Scenarios are JSON files in PolyPilot.Tests/Scenarios/ that describe end-to-end user flows. They run against a live PolyPilot instance using MauiDevFlow's CDP (Chrome DevTools Protocol) commands to interact with the Blazor WebView.
| File | Scenarios | What's Covered |
|---|---|---|
multi-agent-scenarios.json |
25 | OrchestratorReflect loop, stall detection, group lifecycle, Squad discovery, preset creation, charter injection, round-trip write-back |
mode-switch-scenarios.json |
10+ | Persistent ↔ Embedded ↔ Remote mode switching, session persistence across restarts, CLI source switching, stuck session recovery |
-
Build and launch the app:
cd PolyPilot # macOS ./relaunch.sh # Windows powershell -ExecutionPolicy Bypass -File relaunch.ps1
-
Wait for the MauiDevFlow agent to connect:
maui-devflow MAUI status # Poll until connected -
Execute scenario steps via CDP:
# Navigate maui-devflow cdp Input dispatchClickEvent "a[href='/settings']" # Read state maui-devflow cdp Runtime evaluate "document.querySelectorAll('.session-item').length" # Fill input maui-devflow cdp Input fill ".branch-input" "feature/my-branch" # Take screenshot for visual verification maui-devflow MAUI screenshot --output check.png
Each scenario is a JSON object with an id, name, description, optional invariants (what must be true), and steps:
{
"id": "reflect-loop-completes-goal-met",
"name": "OrchestratorReflect loop runs to goal completion",
"invariants": [
"ReflectionState.GoalMet == true on exit",
"ReflectionState.IsActive == false on exit"
],
"steps": [
{ "action": "createGroup", "mode": "OrchestratorReflect", "workers": 2 },
{ "action": "sendPrompt", "text": "Analyze the project structure" },
{ "action": "waitForPhase", "phase": "Complete", "timeout": 600 },
{ "action": "assertReflectionState", "field": "GoalMet", "expected": true }
]
}ScenarioReferenceTests.cs bridges the two layers — it validates that scenario JSON files are well-formed and documents which unit tests cover the same invariants as each scenario.

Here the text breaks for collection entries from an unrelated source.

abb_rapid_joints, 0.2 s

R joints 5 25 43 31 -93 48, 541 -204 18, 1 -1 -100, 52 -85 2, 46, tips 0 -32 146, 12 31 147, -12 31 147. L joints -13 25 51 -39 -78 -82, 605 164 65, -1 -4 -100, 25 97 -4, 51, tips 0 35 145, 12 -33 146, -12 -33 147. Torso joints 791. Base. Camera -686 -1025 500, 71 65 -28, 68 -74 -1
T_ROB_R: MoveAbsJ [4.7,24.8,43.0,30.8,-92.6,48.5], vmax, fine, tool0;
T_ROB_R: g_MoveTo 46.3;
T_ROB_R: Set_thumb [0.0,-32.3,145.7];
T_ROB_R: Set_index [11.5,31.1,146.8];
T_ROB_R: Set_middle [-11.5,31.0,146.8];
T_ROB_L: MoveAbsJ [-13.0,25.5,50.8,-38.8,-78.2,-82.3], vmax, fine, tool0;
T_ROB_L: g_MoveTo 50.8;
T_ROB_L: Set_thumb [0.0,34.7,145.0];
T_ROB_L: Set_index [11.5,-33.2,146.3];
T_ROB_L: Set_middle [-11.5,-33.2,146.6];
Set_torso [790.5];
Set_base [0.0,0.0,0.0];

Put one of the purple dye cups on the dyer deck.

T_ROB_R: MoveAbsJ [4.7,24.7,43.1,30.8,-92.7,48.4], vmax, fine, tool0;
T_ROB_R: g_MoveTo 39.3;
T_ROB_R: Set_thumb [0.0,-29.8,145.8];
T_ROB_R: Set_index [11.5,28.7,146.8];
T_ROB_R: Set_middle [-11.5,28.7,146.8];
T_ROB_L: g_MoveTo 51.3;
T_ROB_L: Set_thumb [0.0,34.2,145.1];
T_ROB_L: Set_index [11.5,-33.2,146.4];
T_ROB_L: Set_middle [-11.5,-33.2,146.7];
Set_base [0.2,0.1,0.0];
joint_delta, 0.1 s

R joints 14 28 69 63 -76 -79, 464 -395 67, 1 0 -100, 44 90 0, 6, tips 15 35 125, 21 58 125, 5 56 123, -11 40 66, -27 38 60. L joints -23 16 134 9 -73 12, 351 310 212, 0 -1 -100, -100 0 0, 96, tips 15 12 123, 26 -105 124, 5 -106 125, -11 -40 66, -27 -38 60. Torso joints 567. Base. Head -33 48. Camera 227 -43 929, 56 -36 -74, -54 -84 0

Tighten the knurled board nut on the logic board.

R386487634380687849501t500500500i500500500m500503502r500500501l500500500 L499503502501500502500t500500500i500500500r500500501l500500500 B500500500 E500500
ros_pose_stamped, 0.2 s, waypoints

This ensures that every CDP scenario has a fast, deterministic unit-test equivalent.
For example, the scenario "mode-switch-persistent-to-embedded-and-back" is cross-referenced to ModeSwitch_RapidModeSwitches_NoCorruption in the unit test suite.
- Create
YourFeatureTests.csinPolyPilot.Tests/ - If testing a new source file, add a
<Compile Include>toPolyPilot.Tests.csproj - Use
[Fact]for single cases,[Theory]with[InlineData]for parameterized - If your test uses
SetBaseDirForTesting(), add[Collection("BaseDir")]
- Add a scenario object to the appropriate JSON file in
Scenarios/ - Add a cross-reference test in
ScenarioReferenceTests.cs - Write a matching deterministic unit test that covers the same invariant
For the multi-agent orchestration architecture, invariants, and detailed test matrix, see docs/multi-agent-orchestration.md.